Club hits are what the fans want, so club hits are what they get. Songs like “Still a G Thang” and “Slow Down (I Can’t Take The Heat)” don’t necessarily chart as high as some of Snoop’s more memorable anthems but do well enough to keep him ahead of the game where he’s comfortable.

Snoop works to keep his image changing and the fans guessing. But regardless of what he gets himself into, Snoop Dogg is a household name and one that shakes the image from bad boy banger to humbling and endearing icon, a man any grandma would have no issues inviting over for dinner. The two could share in one another’s glaucoma medicine, after all.

It’s just what Snoop is. Since the beginning, altering his persona to fit his mood is top priority. Being true to himself, even in the face of opposition, is how he maintains realism.

“Rapping is like life, if you know what I mean,” writes Snoop in “Tha Doggfather.” “You got a flow going, you think it’s going to keep up like that until the final fade, so you’ve got every move mapped out before it happens. Then one little thing happens, like a word you can’t quite fit into a rhyme, and the whole thing does a 180, and you’re back where you started trying to stay one step ahead of the next curve.”

Growing older and trying to understand his roots, Snoop takes on yet another persona — this time as Snoop Lion — a reggae artist called on by the Rastafarian movement. It would be a strange move for any other artist to maintain, but Snoop pushes forward with his ability to evolve with unwavering relevance.

“One thing about hip-hop, you just gotta stay true to it, and it’s gonna stay true to you,” Snoop told DJ Skee in a 2013 interview. “That’s why I chose to jump into reggae because I felt like, I’m not hip-hop right at this moment, you know, I’m fully into this reggae and into saying something right now.

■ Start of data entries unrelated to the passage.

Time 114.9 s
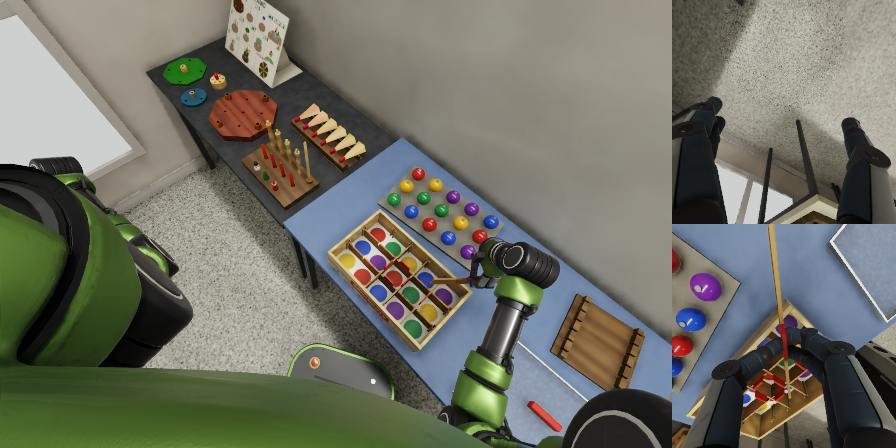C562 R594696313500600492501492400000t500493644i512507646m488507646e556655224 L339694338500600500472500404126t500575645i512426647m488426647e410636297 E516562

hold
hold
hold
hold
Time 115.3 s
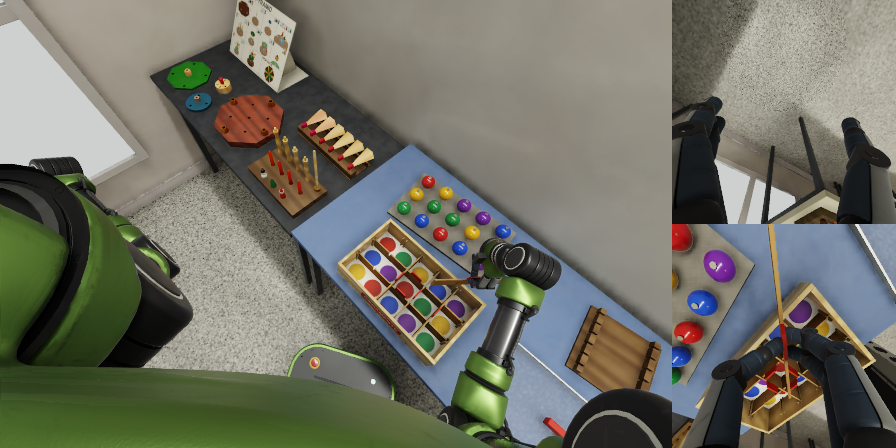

I couldn’t say it from my hip-hop perspective because my hip-hop perspective is gangster, and I can’t change that.”

What he will change is the way he moves himself and his family toward a positive future. Fatherhood remains Snoop’s priority, and now that his three children are older, the realization of past-meets-present becomes mandatory. His drug life eventually meets up with his home life in ways he now considers heavily.

“It’s not that I would ever push weed on our kids,” Snoop mentions in a 2006 interview with GQ magazine, “but if they wanted to, I would love to show them how, the right way, so that way they won’t get nothing put in their shit, or overdose, or try some shit that ain’t clean.”

And just like that, younger generations’ eyes open to the consequence and mistakes of legislation past. Images of once-treacherous and alarming topics gain acceptance and cultural knowledge.

Today, recreational cannabis is legal in two states, with more leaning toward Colorado’s leadership for guidance into the unknown. Like Snoop, weed has maintained itself wholly while opposing forces sought to break it down with little more than heresy and frivolous attacks. Like Snoop, the cultural standards shifted in weed’s favor, and both broke free of societal negativities.

The two have grown together, struggled together, fought together and even became beloved together. We see true manifestation of the legalization not just in Snoop Dogg, but in countless other hardworking men, women and MJ strains that just want their place in the world. Cannabis keeps growing, and so does Snoop. Their lifelong, herb-infused partnership is a history lesson for future generations, complete with its own hand-swaying, gangster-turns-companion soundtrack.